Equal numbers of cells were plated in 10% FBS medium. On the next day, after removal of 10% FBS medium, cells were washed with PBS and incubated in serum-free medium for another 24 hours. RNA was then isolated from these cells for reverse transcription-PCR (RT-PCR) and subjected to quantitative PCR analyses (21). Semiquantitative RT-PCR was done as previously described (8) for which 0.5 μg total RNA (except 1 μg for ARTN) was used as template. Images of gel electrophoresis were acquired using UVP BioImaging Systems and LabWorks Image Acquisition and Analysis software version 4.0 (UVP, Inc.). Quantitative PCR was done as previously described and using the same primer sets (21). Changes in gene expression were expressed as fold change relative to the vector control.
Five millions cells were suspended in 150 μL Matrigel/PBS (1:1, v/v) and injected into the subscapular region of immunodeficient mice (Shanghai Slaccas Co.). Determination of tumor volume, S-phase entry (by bromodeoxyuridine incorporation), and apoptosis [by terminal deoxynucleotidyl transferase–mediated dUTP nick end labeling (TUNEL) immunostaining] and H&E staining were done as previously described (21). Liver and lung of sacrificed mice were fixed in 4% paraformaldehyde in PBS for histologic examination.
Luciferase reporter assay
BCL2 P1 promoter reporter construct (2 μg/well; ref. 18) was transfected using FuGENE HD reagent into 5 × 104 cells in 12-well plates; 0.4 μg/well pSV–β-galactosidase expression plasmid was cotransfected controlling for transfection efficiency. The cells were harvested in reporter lysis buffer (Promega Co.) 36 hours after transfection. Luminescence and β-galactosidase activity were quantified as previously described (22).
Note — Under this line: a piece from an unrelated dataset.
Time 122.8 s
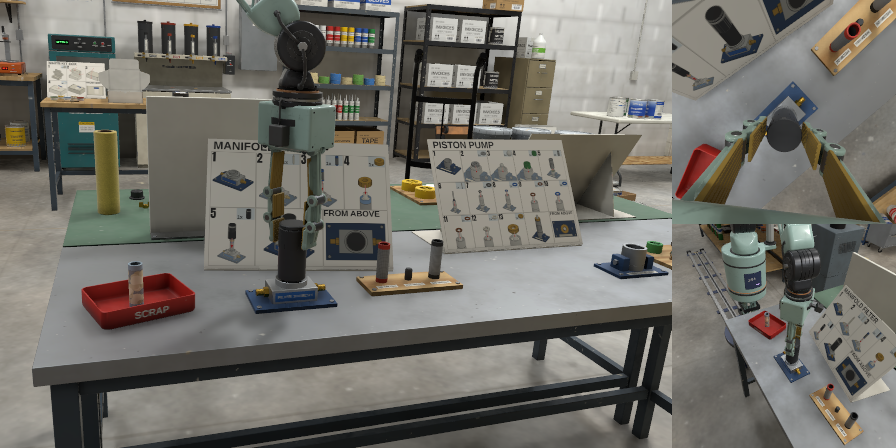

All experiments were repeated at least thrice, and the results of one representative experiment are shown. All data are expressed as means ± SE of triplicate determinants. Data analysis was conducted using an unpaired two-tailed t test.
ARTN, GFRA3, and RET are expressed in human NSCLC
To determine the expression of components of the ARTN signaling pathway in NSCLC, the mRNA expression of ARTN, GFRA1-A3 (encoding GFRA1-A3), and RET was determined by semiquantitative RT-PCR in a panel of five human NSCLC cell lines: H1299, H1975, H460, H2009, and A549. As observed in Fig. 1A (left), ARTN, GFRA3, and RET were detected in all examined cell lines, although at dissimilar expression levels. The expression levels of the remaining GFRA members varied greatly between cell lines. GFRA1 was only detected in H1299, H460, and A549 cells, and GFRA2 was only detected in H1975 and A549 cells.
The Oncomine database (23) harbors microarray-generated data on gene expression in human cancers. In this database, we examined the expression of ARTN, GFRA1-A3, and RET in normal and neoplastic lung tissues (Supplementary Table S1). ARTN expression was significantly increased in carcinoid, NSCLC (adenocarcinoma and squamous cell carcinoma), and small cell carcinoma compared with normal lung (Supplementary Table S1a). Increased expression of ARTN was also correlated positively with dedifferentiation in squamous cell carcinoma, increased lung carcinoma grade, and progression to N-stage squamous cell carcinoma but inversely with M-stage lung carcinoma (Supplementary Table S1b). ARTN expression was correlated to tobacco use in patients with lung carcinoma and wild-type Ras genotype in NSCLC (Supplementary Table S1b). The highest expression of ARTN was repeatedly reported in squamous cell carcinoma compared with any other subtypes of lung carcinoma (Supplementary Table S1b). For instance, Bild et al. showed that ARTN expression was 96% greater in squamous cell carcinoma than adenocarcinoma.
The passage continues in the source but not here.